PS Where's the anesthesia rotation for "I'm just here some chest tubes" in the ED?
 
from my experience since we get EM pgy1 rotators, i teach them airway stuff. they are eager to learn. i let them intubate and place LMAs. decent residents. unfortunately, after they go back to EM, i think their attendings teach them differently, and the stuff they learn on anesthesia is often lost.
All you can do is try when they are with you. Not write them off as some people are doing on here.
 
Most of the EM residents I've had in my OR seem fairly enthusiastic. Then some others show up conveniently right as you've pushed induction meds and say "I'm here for the tube" without any prior engagement.

I am very happy to work with the enthusiastic bunch. I think they like to learn about the whole perioperative mentality and patient physiology, aside from the procedural stuff. Luckily this is most of them.

The "I'm here for the tube" folks I just turn away.

PS Where's the anesthesia rotation for "I'm just here some chest tubes" in the ED?
I know right. We clearly missed that rotation.
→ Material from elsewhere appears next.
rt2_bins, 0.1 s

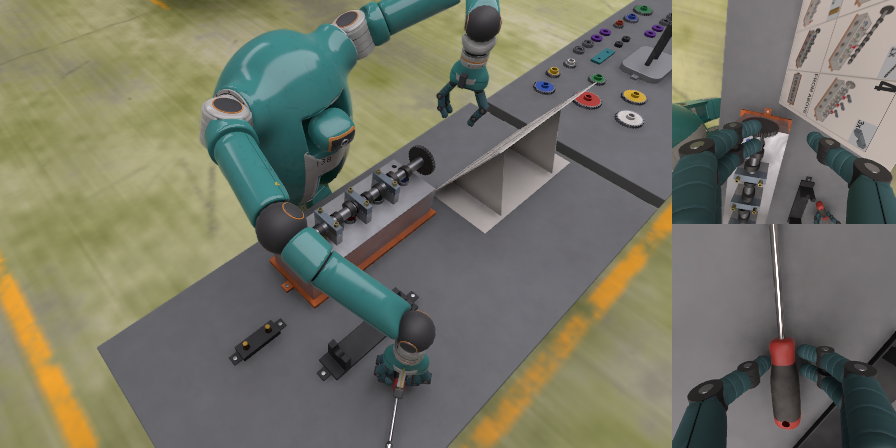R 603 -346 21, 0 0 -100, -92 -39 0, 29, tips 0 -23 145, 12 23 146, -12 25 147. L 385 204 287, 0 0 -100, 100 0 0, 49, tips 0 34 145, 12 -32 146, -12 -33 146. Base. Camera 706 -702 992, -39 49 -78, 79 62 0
Haha.
 
I still remember the bias against anesthesia by the pulm/crit care docs during our ICU rotations in residency. I was actually treated better and given more independence as a prelim medicine intern at a different institution. Even more recently the CC docs had something against my previous group and would write us up. Funny that they still call us to help with the airway when they’re not comfortable though. Ash holes.
 
I still remember the bias against anesthesia by the pulm/crit care docs during our ICU rotations in residency. I was actually treated better and given more independence as a prelim medicine intern at a different institution. Even more recently the CC docs had something against my previous group and would write us up. Funny that they still call us to help with the airway when they’re not comfortable though. Ash holes.
Ash holes is right. So many of them really think they are so much better than everyone else.
 
Yeah I don't know what it is about other specialty that like to crap on us but then sing our praises when we bail them out of sticky situations

Remember how everyone talked crap about psych, and then everyone realized that they're actually living in the promised land.

Sadly the promised land anesthesia ain't.
 
By "approach a difficult airway", I would hope you mean "recognize a difficult airway" so they can use a phone to call anesthesia before pushing 100 of Roc and knocking out some teeth.
Many hospitals, most smaller ones, don't have anesthesia in house and rely on the ER doc to run all codes and airways. I know, I was one....
And I learned after switching specialties being a really good ER airway specialist is not a really good Anesthesiologist airway specialist. Same for "sedationist."

So to repeat the others here, as much teaching and experience with airways and sedation would be a good top priority.